A jealous husband followed his wife on her first date with another man before deliberately ramming into their car at high speed.
The pair feared they would ‘die on the A1’ when John Carter began his pursuit. A judge who jailed him for five years said it was ‘no thanks to him’ that the couple had not been seriously injured.
Carter, of Winlaton, Gateshead, Tyne and Wear, confronted his former spouse as she drove to the date on April 5 last year. He pulled out a hunting knife and slashed her tyres, leaving her stranded by the roadside, a court heard.
When the man she was due to meet arrived to rescue her, the jealous ex returned to the scene and gave chase, pursuing the couple onto the western bypass and ramming their car.
Newcastle Crown Court heard that Carter, 49, had been a ‘hard working family man’ who was married to his wife Barbara for around 20 years.
His barrister Glenn Gatland said Carter started suffering from anxiety and depression and ‘began self medicating with alcohol and cocaine, which was very unwise’.
Ultimately the former machine operator’s excessive drinking led to Mrs Carter ending the relationship in August 2018. Mr Gatland told the court his client ‘became extremely depressed and jealous when he started to suspect she was going to see someone else’.
Carter had denied two counts of attempting to cause grievous bodily harm but was found guilty by a jury earlier this year. In a statement read out in court Mrs Cartersaid said she was ‘still shaking physically from this incident’.

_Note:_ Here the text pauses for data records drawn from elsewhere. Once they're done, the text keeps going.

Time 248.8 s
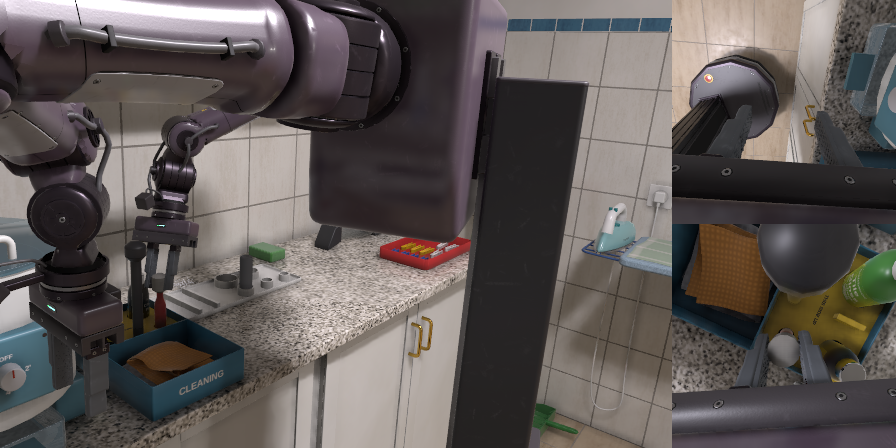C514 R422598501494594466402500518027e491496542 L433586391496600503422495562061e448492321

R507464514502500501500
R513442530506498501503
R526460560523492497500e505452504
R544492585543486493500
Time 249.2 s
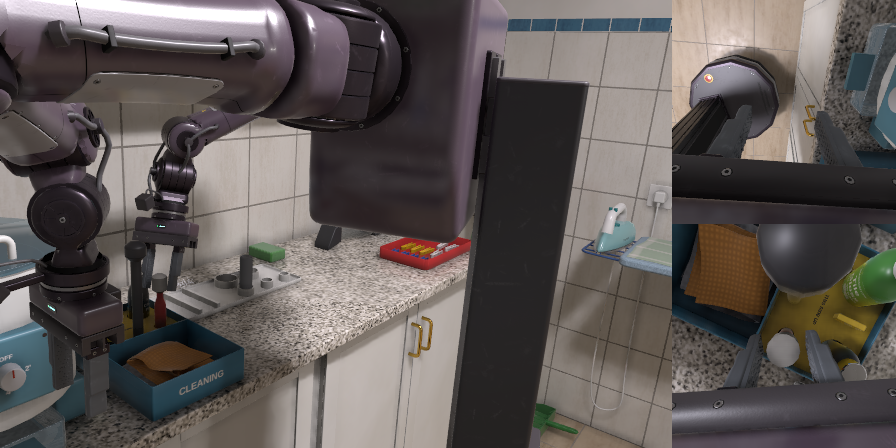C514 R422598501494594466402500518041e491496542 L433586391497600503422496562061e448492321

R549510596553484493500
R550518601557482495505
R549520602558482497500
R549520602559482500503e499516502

She added: ‘By ramming our vehicle it was clear he intended to do us serious harm. I’m mortified this happened on our first date. It’s the kind of thing you see in a horror movie I thought I was going to die on the A1.’
Judge Penny Moreland said: ‘It seems you did have hopes of reconciliation but she told the jury she had made it clear to you she was not interested in reconciling. Your behaviour on the night was driven by jealousy and anger about her plan.
‘The jury rejected your explanation that the ensuing collision had been accidental and found you deliberately rammed his car with the intention of causing really serious harm to them.
‘It’s no thanks to you neither was injured, and no thanks to you that nobody else using the road escaped injury. You fled the scene, abandoned the car and falsely reported it stolen.’
In mitigation, Mr Gatland said his client was ‘shocked, upset, and can’t apologise enough’.
Carter was jailed for five years for attempting to cause grievous bodily harm.
He was also sentenced to 18 months for possession of a bladed article and six month and 12 month terms for two counts of dangerous driving, all of which will run concurrently with the five year sentence.
He was also banned from driving for 18 months and must take an extended test before getting his licence back.